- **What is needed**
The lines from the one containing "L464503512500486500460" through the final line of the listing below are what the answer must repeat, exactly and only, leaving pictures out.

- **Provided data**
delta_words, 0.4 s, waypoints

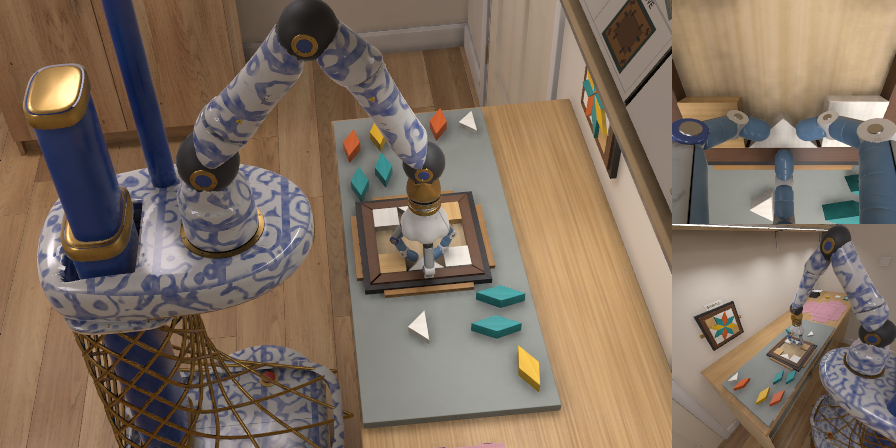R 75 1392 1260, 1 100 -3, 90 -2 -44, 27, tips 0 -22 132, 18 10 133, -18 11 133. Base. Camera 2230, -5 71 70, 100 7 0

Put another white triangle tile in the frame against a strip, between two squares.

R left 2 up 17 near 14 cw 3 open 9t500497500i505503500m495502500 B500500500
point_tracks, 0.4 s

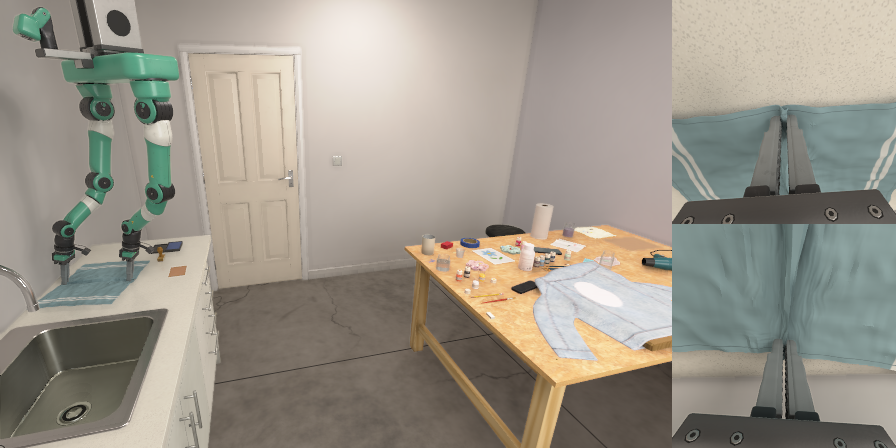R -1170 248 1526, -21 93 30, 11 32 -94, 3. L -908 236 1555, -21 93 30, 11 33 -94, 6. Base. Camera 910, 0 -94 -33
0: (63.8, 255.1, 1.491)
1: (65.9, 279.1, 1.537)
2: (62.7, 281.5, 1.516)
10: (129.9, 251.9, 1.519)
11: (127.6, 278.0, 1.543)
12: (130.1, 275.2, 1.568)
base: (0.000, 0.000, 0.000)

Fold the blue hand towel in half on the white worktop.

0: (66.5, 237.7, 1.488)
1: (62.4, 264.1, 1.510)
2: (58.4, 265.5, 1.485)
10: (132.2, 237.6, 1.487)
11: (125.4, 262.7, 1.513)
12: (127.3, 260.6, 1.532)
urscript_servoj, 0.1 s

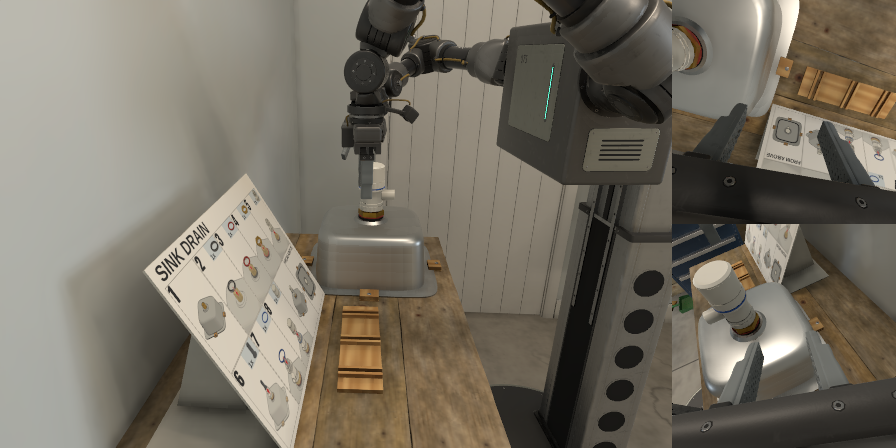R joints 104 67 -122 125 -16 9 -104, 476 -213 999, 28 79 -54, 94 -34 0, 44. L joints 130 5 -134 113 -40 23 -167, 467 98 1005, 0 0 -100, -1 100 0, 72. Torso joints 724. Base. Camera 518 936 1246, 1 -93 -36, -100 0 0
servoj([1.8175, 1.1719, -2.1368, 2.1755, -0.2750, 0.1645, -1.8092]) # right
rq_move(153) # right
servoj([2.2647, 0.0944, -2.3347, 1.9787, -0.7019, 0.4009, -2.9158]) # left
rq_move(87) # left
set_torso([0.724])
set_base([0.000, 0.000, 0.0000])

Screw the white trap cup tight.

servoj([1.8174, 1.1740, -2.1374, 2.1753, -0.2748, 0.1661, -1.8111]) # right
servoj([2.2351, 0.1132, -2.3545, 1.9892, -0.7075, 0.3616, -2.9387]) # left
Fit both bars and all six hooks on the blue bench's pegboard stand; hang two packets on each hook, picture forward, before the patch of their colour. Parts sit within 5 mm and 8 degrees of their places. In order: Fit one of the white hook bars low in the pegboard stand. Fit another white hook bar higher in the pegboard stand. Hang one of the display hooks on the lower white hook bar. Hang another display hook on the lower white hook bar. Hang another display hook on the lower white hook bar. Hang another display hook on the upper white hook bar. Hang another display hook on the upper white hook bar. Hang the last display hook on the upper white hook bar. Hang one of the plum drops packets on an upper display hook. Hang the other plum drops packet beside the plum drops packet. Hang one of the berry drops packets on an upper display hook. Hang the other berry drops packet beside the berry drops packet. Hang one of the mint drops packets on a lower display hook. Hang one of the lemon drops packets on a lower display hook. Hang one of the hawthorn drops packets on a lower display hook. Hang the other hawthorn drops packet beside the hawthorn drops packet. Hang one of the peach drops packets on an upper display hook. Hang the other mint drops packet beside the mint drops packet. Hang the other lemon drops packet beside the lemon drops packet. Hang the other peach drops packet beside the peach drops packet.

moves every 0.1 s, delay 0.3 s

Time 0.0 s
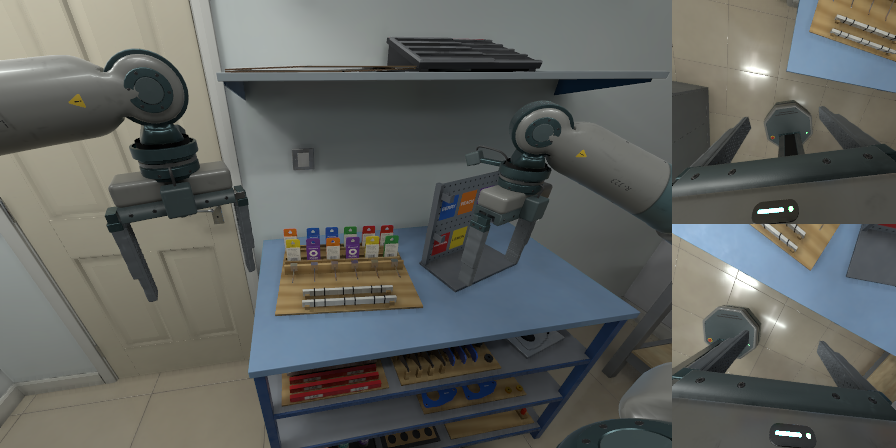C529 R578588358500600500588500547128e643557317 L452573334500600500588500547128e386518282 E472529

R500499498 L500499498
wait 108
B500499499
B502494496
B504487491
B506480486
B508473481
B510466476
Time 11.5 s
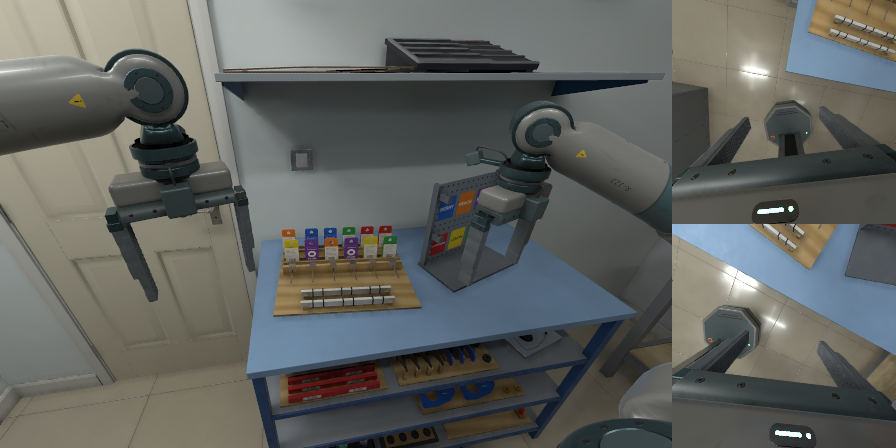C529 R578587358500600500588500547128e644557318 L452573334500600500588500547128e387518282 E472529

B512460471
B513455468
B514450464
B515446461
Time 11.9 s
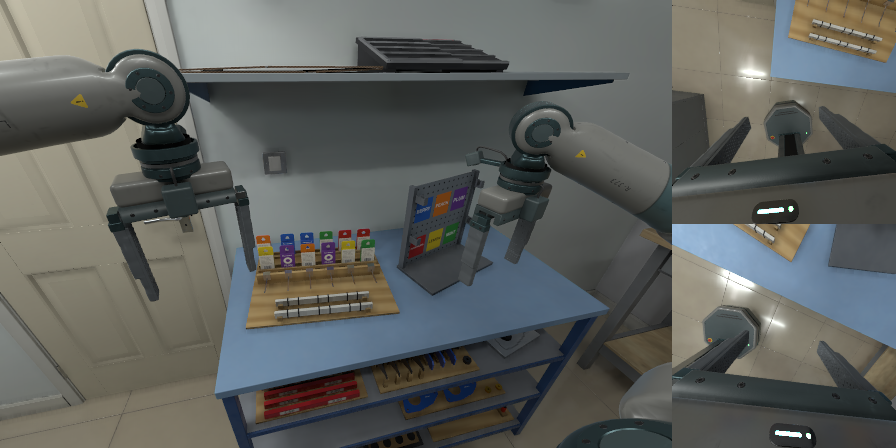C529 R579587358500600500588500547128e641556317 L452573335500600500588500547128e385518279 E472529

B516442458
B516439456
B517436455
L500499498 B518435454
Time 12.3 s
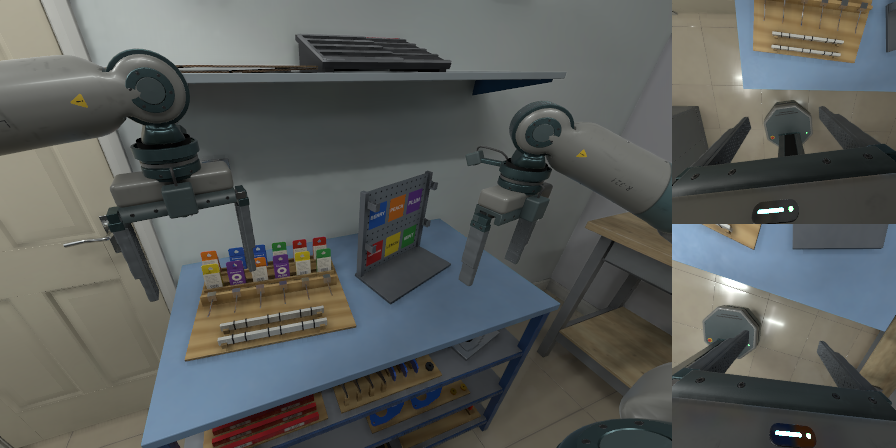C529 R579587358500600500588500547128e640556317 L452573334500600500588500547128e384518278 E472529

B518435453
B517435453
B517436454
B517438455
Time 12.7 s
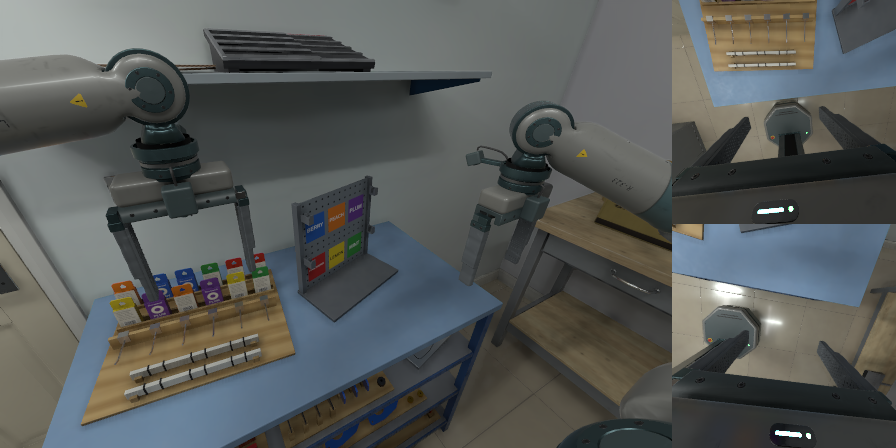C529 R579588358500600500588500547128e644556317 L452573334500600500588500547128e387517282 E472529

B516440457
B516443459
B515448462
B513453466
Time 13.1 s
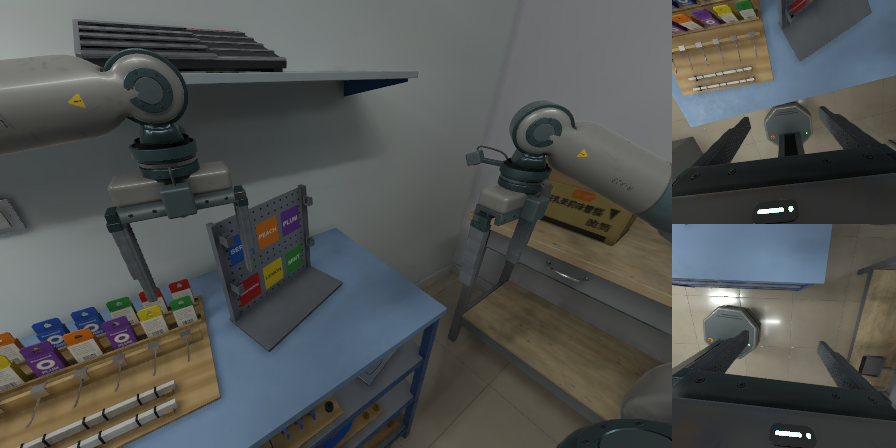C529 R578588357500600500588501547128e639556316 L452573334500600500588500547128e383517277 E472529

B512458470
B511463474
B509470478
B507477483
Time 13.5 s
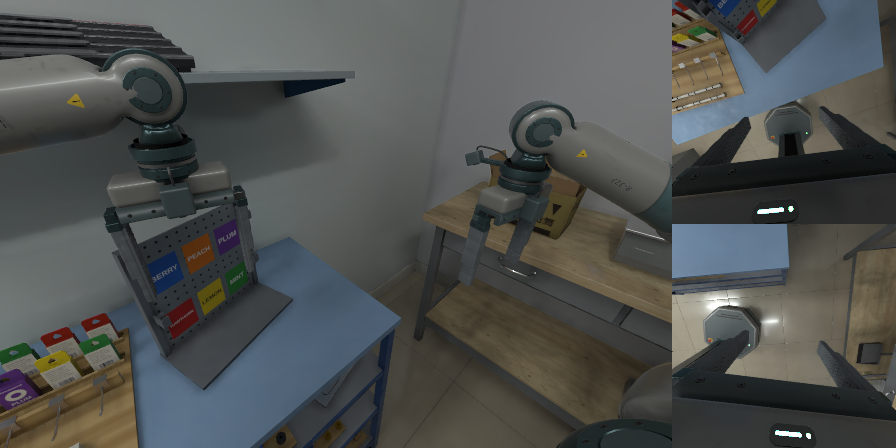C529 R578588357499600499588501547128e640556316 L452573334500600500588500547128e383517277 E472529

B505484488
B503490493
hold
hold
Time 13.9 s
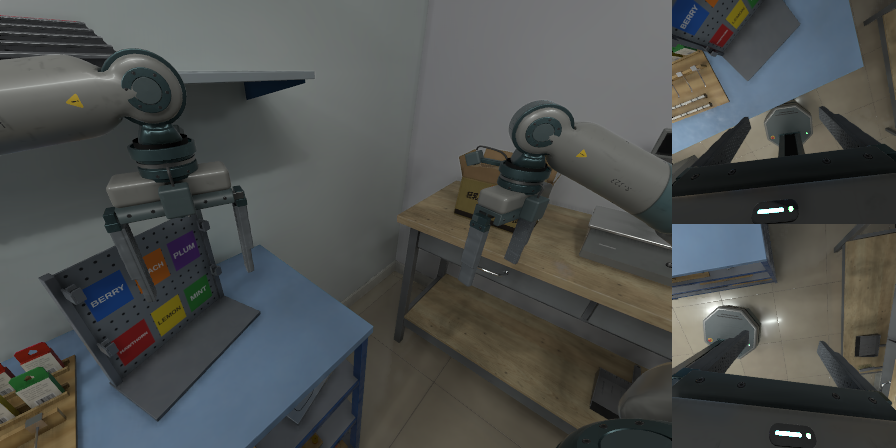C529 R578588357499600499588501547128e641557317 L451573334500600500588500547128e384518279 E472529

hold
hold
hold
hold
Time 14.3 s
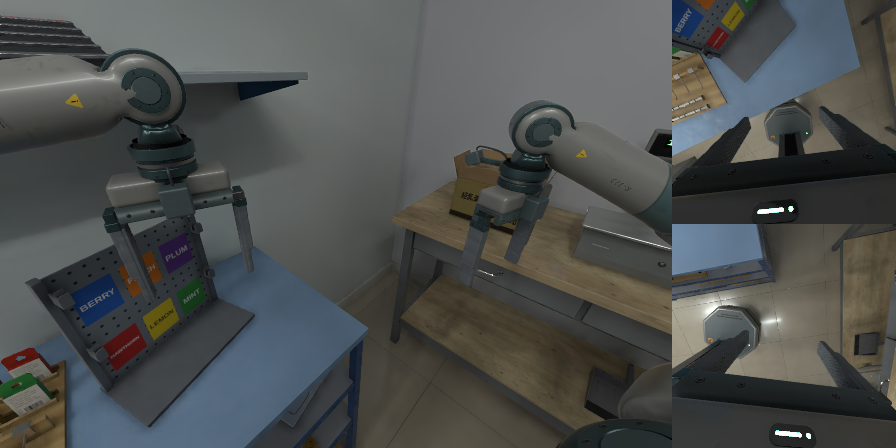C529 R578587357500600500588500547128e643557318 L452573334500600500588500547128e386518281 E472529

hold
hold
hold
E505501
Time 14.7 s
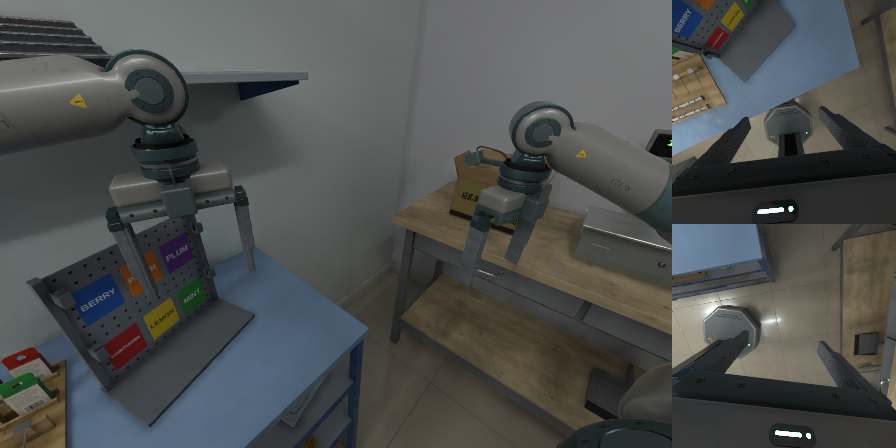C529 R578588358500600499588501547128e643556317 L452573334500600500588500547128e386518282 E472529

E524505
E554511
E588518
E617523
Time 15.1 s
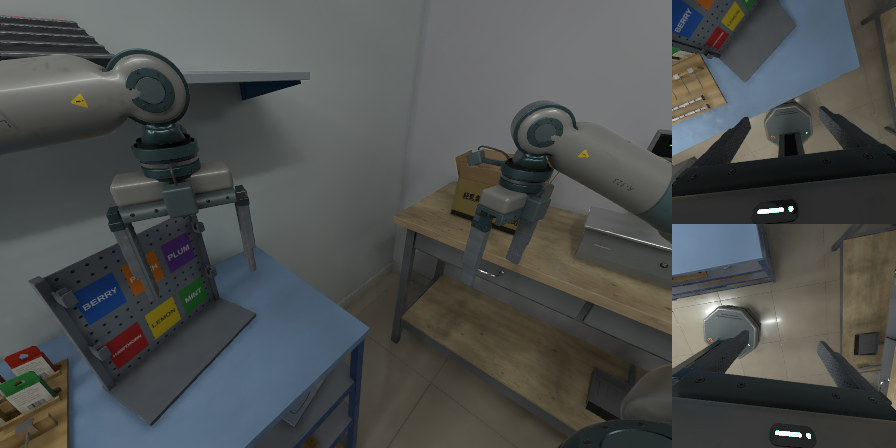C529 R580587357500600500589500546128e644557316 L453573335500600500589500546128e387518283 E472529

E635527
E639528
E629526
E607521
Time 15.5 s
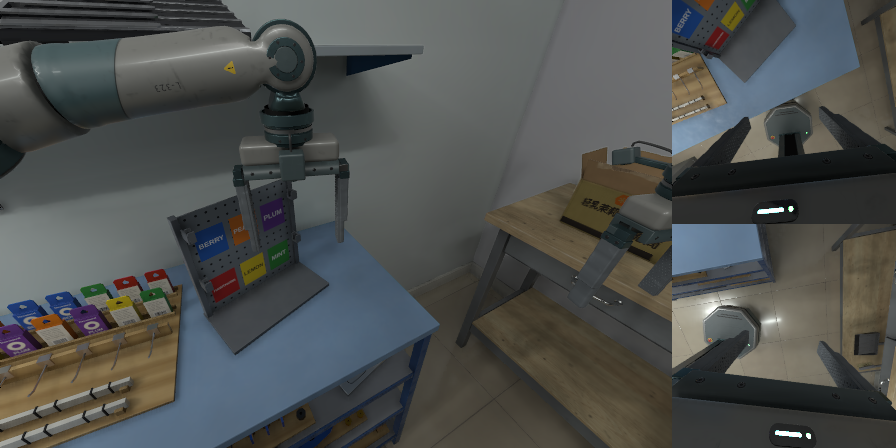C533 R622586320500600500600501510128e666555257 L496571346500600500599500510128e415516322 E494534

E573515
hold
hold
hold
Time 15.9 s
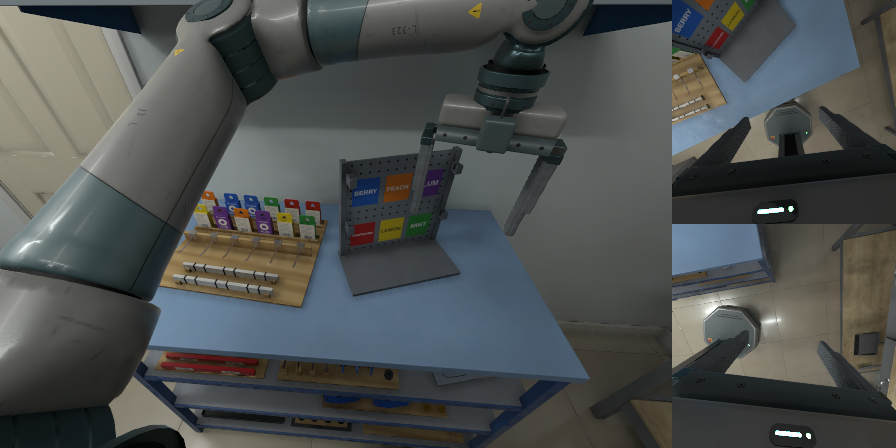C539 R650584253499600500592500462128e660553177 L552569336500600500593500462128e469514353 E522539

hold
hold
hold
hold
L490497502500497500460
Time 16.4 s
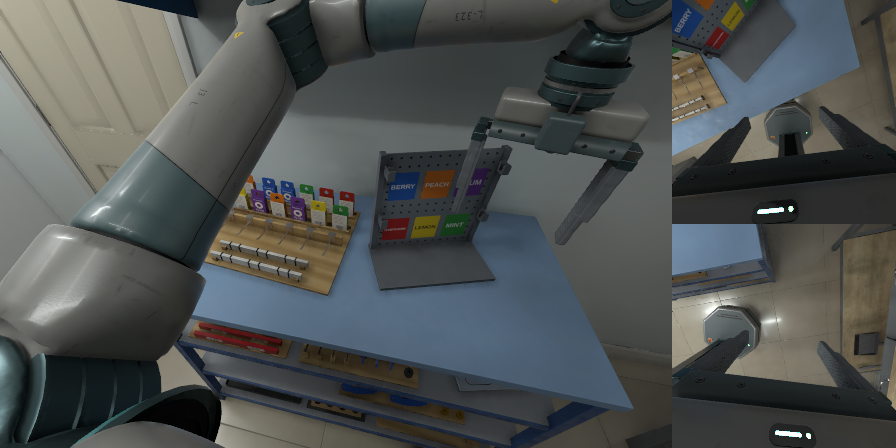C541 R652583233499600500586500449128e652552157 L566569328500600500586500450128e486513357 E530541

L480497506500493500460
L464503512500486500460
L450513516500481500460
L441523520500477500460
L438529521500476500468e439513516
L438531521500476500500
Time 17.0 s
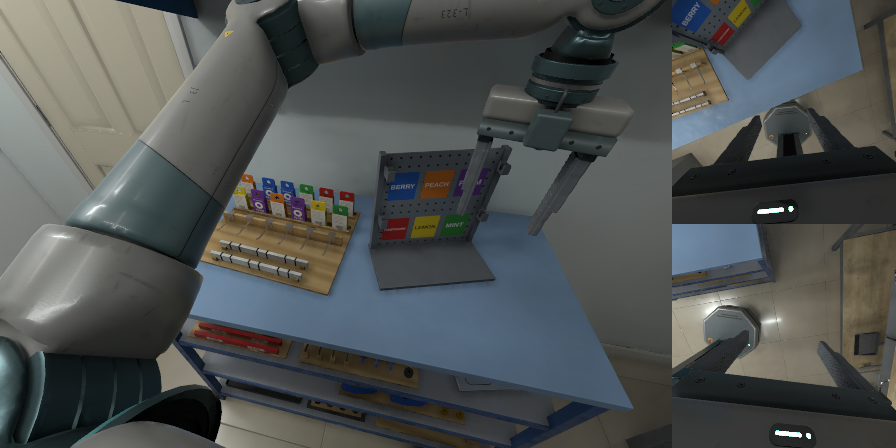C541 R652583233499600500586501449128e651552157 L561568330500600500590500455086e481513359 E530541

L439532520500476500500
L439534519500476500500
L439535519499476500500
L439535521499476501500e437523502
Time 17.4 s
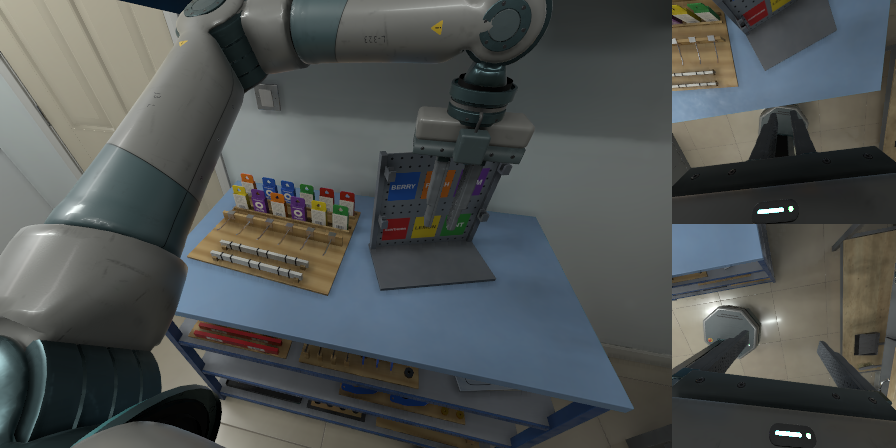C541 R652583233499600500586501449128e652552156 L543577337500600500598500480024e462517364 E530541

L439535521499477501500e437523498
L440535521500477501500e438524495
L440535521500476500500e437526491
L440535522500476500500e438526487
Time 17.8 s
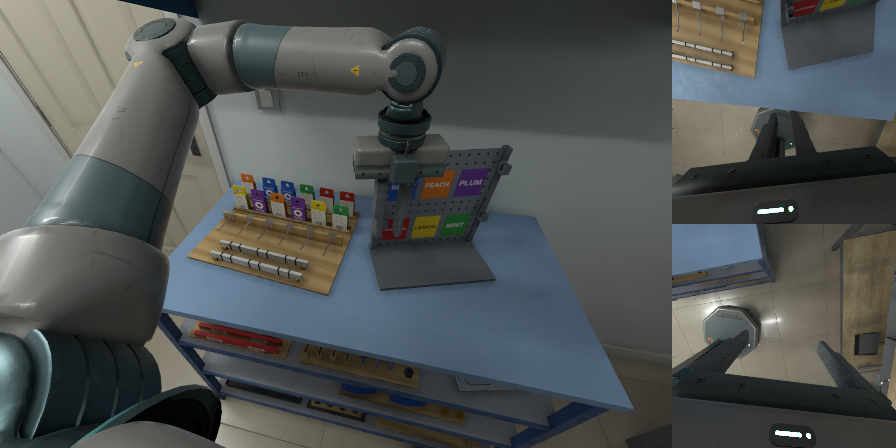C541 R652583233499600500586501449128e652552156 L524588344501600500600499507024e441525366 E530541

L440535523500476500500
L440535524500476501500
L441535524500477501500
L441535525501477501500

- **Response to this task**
L464503512500486500460
L450513516500481500460
L441523520500477500460
L438529521500476500468e439513516
L438531521500476500500
Time 17.0 s
C541 R652583233499600500586501449128e651552157 L561568330500600500590500455086e481513359 E530541

L439532520500476500500
L439534519500476500500
L439535519499476500500
L439535521499476501500e437523502
Time 17.4 s
C541 R652583233499600500586501449128e652552156 L543577337500600500598500480024e462517364 E530541

L439535521499477501500e437523498
L440535521500477501500e438524495
L440535521500476500500e437526491
L440535522500476500500e438526487
Time 17.8 s
C541 R652583233499600500586501449128e652552156 L524588344501600500600499507024e441525366 E530541

L440535523500476500500
L440535524500476501500
L441535524500477501500
L441535525501477501500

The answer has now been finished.